There are two functions that make bar graphs: geom_bar and geom_col. Recall that a bar chart is used to show counts or proportions of levels within a categorical variable. In Chapter 5, a bar chart was used to show the counts and proportions of graduate majors defined as having either high or low unemployment. The table below shows a few rows and variables from the data. Note that these data are disaggregated with respect to the count of majors belonging to high or low unemployment. That is, we need our bar chart to count the number of rows with “high” and “low” in the unemp_cat column. In this case, we should use geom_bar.

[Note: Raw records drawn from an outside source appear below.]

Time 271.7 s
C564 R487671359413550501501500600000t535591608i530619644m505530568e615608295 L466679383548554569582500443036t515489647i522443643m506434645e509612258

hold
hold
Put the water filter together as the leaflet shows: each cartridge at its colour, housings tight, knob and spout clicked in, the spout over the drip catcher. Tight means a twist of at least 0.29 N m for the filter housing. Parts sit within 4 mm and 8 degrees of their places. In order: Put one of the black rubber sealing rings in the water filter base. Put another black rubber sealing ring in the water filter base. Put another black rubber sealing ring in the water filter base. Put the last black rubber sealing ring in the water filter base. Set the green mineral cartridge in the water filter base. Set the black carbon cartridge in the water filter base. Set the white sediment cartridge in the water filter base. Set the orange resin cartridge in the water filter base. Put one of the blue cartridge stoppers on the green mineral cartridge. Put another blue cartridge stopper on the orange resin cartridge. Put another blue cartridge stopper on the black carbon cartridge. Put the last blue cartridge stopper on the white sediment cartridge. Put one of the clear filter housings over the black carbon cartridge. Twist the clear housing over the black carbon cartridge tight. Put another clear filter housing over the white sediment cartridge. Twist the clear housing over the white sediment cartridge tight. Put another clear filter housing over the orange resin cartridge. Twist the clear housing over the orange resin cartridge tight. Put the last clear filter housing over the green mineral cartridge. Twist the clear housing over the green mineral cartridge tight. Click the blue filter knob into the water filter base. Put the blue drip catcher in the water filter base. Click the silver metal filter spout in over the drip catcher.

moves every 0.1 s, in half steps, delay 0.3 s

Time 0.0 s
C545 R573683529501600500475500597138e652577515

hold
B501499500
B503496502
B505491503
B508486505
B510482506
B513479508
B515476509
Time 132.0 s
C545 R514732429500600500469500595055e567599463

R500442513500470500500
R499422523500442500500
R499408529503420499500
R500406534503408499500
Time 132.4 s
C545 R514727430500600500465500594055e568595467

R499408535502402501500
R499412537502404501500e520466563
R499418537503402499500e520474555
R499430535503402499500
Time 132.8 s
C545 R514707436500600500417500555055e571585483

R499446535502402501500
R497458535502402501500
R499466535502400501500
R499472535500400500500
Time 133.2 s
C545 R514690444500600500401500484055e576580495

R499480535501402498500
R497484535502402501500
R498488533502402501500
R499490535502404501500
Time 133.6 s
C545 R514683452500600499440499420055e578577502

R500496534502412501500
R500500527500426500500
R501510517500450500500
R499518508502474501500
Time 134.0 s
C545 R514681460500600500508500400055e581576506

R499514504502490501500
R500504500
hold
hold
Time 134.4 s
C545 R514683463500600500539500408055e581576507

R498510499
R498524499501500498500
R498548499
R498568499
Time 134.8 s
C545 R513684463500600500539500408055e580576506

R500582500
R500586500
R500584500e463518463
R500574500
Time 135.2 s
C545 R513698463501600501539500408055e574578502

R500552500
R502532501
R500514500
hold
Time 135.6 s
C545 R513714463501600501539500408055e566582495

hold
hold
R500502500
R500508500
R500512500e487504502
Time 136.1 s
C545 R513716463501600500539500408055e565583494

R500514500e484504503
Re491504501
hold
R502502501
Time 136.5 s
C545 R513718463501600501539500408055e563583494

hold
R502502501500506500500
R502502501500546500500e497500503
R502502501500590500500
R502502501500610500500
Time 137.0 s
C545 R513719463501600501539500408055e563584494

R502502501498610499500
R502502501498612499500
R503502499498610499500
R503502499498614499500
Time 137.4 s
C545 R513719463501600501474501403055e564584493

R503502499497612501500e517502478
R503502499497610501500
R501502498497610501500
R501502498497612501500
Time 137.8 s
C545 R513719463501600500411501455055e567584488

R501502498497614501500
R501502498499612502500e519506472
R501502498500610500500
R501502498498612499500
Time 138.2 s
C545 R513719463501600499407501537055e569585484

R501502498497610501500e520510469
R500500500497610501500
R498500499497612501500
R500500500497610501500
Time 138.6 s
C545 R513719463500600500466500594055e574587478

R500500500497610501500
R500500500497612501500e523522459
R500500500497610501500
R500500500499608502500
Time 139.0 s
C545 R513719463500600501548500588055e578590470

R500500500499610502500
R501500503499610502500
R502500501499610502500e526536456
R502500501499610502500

major grad_total grad_unemployment_rate unemp_cat grad_median
Public Administration 42661 0.059 high 75000
Political Science And Government 695725 0.039 low 92000
International Relations 69355 0.045 low 86000
Public Policy 15284 0.031 low 89000

Below is the code used to generate the side-by-side or dodged bar chart from Chapter 5. Note the use of geom_bar, which requires either an x or y aesthetic to be defined. Here, I assign the categorical variable unemp_cat to the x aesthetic, making the bar chart vertical. Assigning it to the y aesthetic would make the bar chart horizontal. Again, all the code past geom_bar is optional.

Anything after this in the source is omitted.